# Finding outliers

Outliers are values ​​that differ significantly from other members of a statistical set. By analyzing outliers we can try to establish why they occurred in order to take some preventive or corrective actions. Using the example of sales analysis in the first four months of a year, you will learn how to detect exceptions and how to display them on a line chart.

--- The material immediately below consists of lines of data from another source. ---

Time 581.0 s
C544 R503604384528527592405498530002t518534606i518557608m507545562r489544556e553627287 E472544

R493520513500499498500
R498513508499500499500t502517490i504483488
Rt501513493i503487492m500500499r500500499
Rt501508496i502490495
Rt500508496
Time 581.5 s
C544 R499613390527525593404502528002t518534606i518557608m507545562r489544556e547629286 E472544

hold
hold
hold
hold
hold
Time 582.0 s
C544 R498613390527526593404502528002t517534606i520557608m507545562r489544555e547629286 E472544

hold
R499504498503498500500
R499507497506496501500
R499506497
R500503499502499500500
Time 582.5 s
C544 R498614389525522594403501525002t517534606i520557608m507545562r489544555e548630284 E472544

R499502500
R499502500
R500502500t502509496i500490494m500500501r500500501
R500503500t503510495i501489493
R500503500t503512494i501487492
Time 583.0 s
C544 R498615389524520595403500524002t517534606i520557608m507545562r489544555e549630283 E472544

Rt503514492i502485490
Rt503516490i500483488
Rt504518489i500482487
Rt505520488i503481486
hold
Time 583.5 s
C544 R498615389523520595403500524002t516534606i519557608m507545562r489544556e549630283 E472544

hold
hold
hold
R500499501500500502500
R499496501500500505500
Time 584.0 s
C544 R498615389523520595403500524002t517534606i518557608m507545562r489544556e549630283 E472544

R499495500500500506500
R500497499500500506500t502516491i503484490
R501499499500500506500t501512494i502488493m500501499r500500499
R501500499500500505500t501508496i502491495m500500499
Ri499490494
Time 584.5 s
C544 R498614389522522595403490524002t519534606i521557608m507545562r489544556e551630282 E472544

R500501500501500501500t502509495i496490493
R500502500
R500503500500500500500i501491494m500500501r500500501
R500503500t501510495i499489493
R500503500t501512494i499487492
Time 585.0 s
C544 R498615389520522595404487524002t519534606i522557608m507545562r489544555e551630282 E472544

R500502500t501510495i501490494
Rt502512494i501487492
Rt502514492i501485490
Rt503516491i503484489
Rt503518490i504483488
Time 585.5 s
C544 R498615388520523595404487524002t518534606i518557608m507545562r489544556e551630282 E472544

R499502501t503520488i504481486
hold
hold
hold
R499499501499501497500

To find outliers we should, based on all sales values, calculate first and third quartile. The first quartile (Q1) is the mean value between the minimum and the median, and the third quartile (Q3) is the mean value between the median and the maximum. Respectively, it is necessary to add formulas:

=QUARTILE(\$B\$8:\$B\$123,1)
=QUARTILE(\$B\$8:\$B\$123,3)

We will calculate the gap between the quartiles (IQR) as the difference between Q3 and Q1:

=B2-B1

We calculate the lower and upper limits using the formulas:

=B1-(1.5*B3)
=B2+(1.5*B3)

All sales values ​​below the lower limit or above the upper limit are exceptions. To determine whether an element of the set is an exception, we should write the formula:

=OR(B8<B4,B8>B5)

If the sales value is an exception the formula returns TRUE, otherwise it returns FALSE. To show the outliers on the chart we will add two columns: the lower (LL) and upper limit (UL). We will show them on a line chart alongside the sales values where it’s easy to identify the outliers.